Level 1: This level is a redetermination by the Medicare administrative contractor.

Level 2: The next level is reconsideration by a qualified independent contractor.

Level 3: The next level is a hearing before an administrative law judge.

Level 4: The next level is a review by the Medicare Appeals Council.

Level 5: The final level is a judicial review by a federal district court.

Filing An Appeal If You Have a Medicare Advantage Plan (or Other Health Plan)

Those who have a Medicare Advantage Plan or other Medicare health plan can request that the plan provide or pay for items or services that they believe should be covered, provided, or continued. Commonly, this is referred to as an “organization determination.”

If you want to appeal the plan’s initial decision (the organization determination), you have the right to file an appeal. You’ll receive a notice that explains why the plan fully or partially denied the request, along with instructions on how to appeal the decision.

Again, the appeals process has five levels:

Level 1: This level consists of a reconsideration from your plan.

Level 2: The next level is a review by an independent review entity.

Level 3: The next level is a hearing in front of an administrative law judge.

Level 4: The next level is a review by the Medicare Appeals Council.

Level 5: The final level is a judicial review by a federal district court.
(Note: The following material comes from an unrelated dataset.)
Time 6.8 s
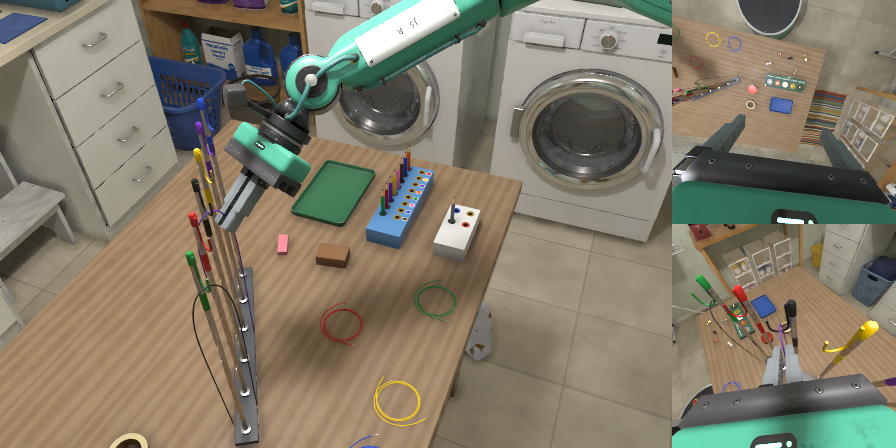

Filing An Appeal If You Have Medicare Part D Prescription Drug Coverage

Those with Part D prescription drug coverage can ask their plan to provide or pay for a drug that they believe should be covered, provided, or continued. If the plan denies your request to pay for a drug, you can make an appeal.

Once again, the appeals process consists of five levels:

Level 1: This level consists of a redetermination from your plan.

Level 2: The next level is reconsideration by an independent review entity.

Level 3: The next level is a hearing in front an administrative law judge.

Level 4: The next level is a review by the Medicare Appeals Council.

Level 5: The final level is a judicial review by a federal district court.

If you want someone to help you with your appeal (such as a family member, friend, attorney, doctor, or someone else), you can appoint a representative to act on your behalf.